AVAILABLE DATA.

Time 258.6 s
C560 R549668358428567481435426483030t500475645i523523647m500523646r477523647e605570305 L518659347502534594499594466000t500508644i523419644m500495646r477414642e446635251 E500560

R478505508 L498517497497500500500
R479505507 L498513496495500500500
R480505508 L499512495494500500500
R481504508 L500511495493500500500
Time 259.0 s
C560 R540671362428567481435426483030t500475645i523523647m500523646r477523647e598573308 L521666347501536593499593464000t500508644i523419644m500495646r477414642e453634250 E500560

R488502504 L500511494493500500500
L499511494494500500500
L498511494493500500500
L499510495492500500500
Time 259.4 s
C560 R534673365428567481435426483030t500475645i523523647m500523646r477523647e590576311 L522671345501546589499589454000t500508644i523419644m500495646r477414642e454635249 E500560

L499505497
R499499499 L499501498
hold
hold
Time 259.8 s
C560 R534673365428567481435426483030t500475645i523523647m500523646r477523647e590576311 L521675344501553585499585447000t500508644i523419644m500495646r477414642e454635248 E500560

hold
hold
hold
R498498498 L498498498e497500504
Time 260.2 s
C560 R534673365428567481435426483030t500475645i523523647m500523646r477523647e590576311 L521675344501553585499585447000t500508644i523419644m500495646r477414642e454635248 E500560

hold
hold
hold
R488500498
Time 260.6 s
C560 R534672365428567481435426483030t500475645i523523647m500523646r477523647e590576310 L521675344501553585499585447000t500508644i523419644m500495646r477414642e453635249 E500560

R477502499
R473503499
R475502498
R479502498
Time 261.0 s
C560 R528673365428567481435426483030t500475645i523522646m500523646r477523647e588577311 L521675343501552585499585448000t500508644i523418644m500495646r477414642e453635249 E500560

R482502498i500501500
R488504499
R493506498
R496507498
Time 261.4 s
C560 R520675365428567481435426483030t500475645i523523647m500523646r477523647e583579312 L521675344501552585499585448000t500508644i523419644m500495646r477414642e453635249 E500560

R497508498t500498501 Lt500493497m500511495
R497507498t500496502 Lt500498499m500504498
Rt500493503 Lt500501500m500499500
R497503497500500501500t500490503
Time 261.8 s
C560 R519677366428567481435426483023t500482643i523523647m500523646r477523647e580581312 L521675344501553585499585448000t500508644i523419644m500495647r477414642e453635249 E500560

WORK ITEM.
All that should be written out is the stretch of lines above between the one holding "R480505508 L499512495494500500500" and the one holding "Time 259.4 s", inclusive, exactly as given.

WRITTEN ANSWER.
R480505508 L499512495494500500500
R481504508 L500511495493500500500
Time 259.0 s
C560 R540671362428567481435426483030t500475645i523523647m500523646r477523647e598573308 L521666347501536593499593464000t500508644i523419644m500495646r477414642e453634250 E500560

R488502504 L500511494493500500500
L499511494494500500500
L498511494493500500500
L499510495492500500500
Time 259.4 s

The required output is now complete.